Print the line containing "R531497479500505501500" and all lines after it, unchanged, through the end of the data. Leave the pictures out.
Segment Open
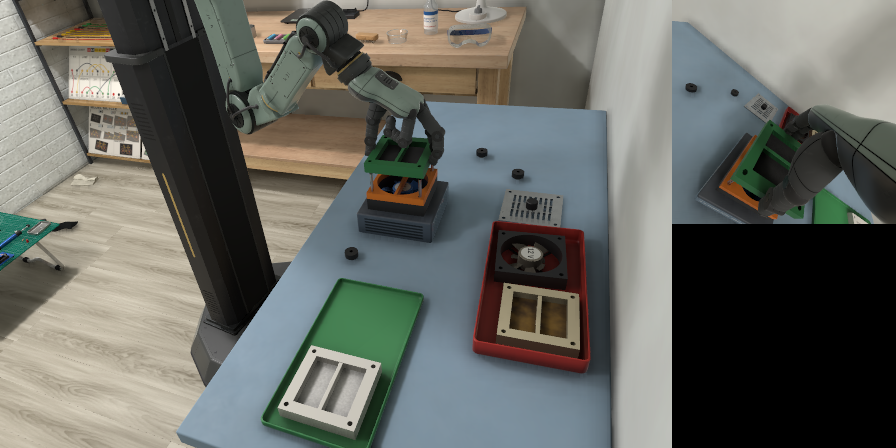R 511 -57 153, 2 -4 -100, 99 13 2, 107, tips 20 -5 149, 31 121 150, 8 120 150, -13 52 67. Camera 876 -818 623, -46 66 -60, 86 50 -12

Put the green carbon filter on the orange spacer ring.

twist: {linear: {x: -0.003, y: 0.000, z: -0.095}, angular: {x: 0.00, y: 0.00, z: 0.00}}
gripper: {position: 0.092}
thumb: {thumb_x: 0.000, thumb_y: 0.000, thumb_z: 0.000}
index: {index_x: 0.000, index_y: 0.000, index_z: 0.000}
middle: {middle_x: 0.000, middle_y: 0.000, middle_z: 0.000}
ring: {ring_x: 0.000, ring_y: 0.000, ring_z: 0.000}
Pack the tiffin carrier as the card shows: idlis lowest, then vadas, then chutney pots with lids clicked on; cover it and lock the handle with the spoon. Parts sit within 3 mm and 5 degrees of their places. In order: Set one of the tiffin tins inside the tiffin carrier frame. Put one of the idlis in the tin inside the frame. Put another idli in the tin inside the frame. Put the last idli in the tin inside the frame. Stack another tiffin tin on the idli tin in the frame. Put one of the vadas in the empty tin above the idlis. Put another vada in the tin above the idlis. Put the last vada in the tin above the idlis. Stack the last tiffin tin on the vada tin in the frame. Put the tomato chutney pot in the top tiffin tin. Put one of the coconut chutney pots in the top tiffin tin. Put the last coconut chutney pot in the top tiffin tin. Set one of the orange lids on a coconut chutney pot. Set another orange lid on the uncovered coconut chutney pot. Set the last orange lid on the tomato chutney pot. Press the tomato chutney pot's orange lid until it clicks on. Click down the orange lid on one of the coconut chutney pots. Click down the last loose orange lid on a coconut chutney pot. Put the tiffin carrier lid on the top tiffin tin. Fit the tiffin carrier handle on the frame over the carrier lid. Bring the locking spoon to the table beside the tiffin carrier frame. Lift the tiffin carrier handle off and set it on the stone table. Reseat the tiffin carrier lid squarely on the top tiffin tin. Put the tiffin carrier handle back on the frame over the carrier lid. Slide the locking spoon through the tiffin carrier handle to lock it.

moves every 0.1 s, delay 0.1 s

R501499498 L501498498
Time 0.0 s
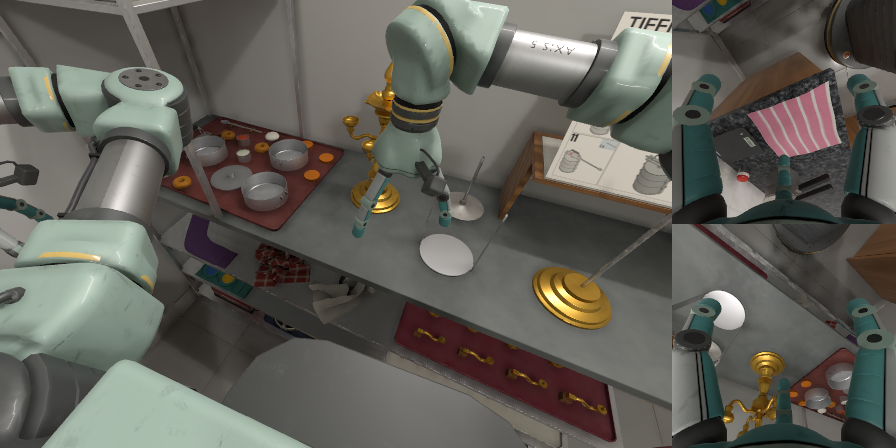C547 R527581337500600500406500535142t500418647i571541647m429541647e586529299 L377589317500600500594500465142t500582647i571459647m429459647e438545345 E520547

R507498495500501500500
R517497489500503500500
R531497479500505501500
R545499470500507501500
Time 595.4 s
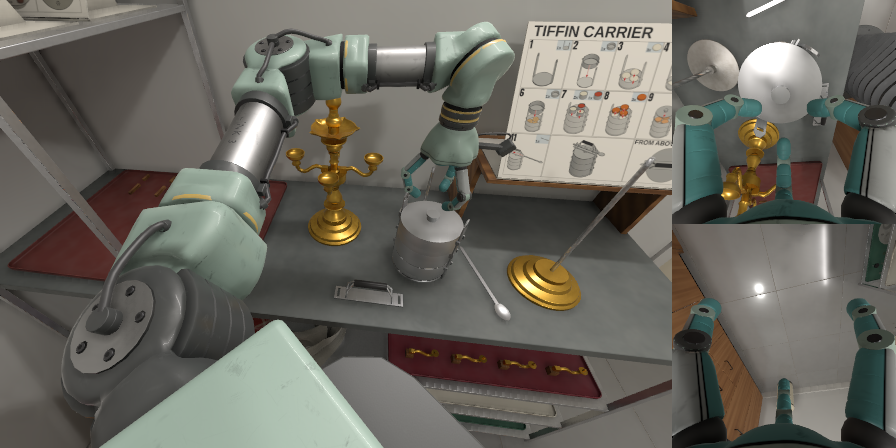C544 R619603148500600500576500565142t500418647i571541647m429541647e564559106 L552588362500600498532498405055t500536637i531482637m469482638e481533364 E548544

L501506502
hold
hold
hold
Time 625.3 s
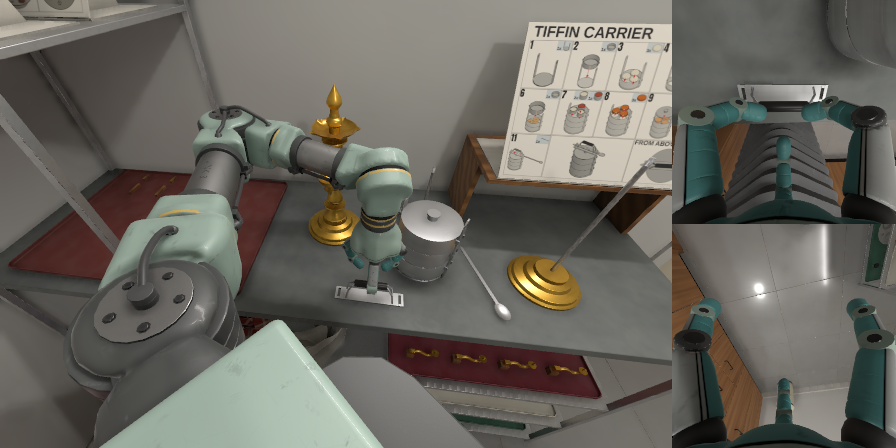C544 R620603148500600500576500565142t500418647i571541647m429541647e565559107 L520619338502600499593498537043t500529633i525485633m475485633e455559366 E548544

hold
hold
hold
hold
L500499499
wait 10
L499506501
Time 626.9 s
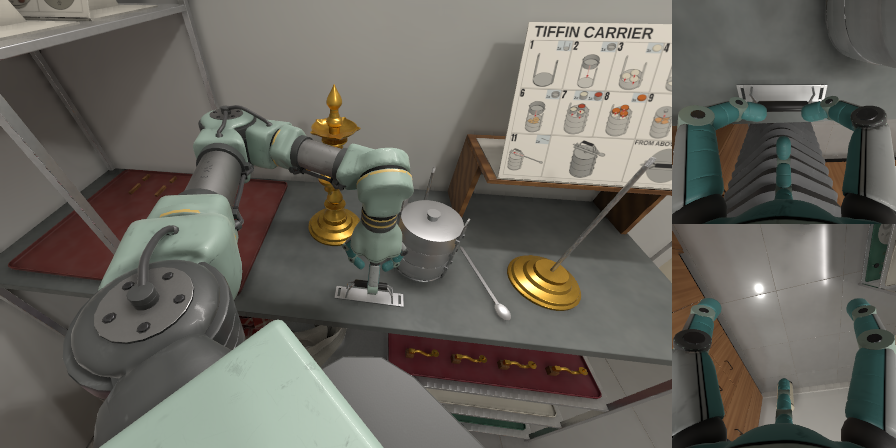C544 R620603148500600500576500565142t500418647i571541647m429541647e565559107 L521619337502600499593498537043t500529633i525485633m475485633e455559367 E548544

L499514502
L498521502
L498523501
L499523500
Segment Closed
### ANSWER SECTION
R531497479500505501500
R545499470500507501500
Time 595.4 s
C544 R619603148500600500576500565142t500418647i571541647m429541647e564559106 L552588362500600498532498405055t500536637i531482637m469482638e481533364 E548544

L501506502
hold
hold
hold
Time 625.3 s
C544 R620603148500600500576500565142t500418647i571541647m429541647e565559107 L520619338502600499593498537043t500529633i525485633m475485633e455559366 E548544

hold
hold
hold
hold
L500499499
wait 10
L499506501
Time 626.9 s
C544 R620603148500600500576500565142t500418647i571541647m429541647e565559107 L521619337502600499593498537043t500529633i525485633m475485633e455559367 E548544

L499514502
L498521502
L498523501
L499523500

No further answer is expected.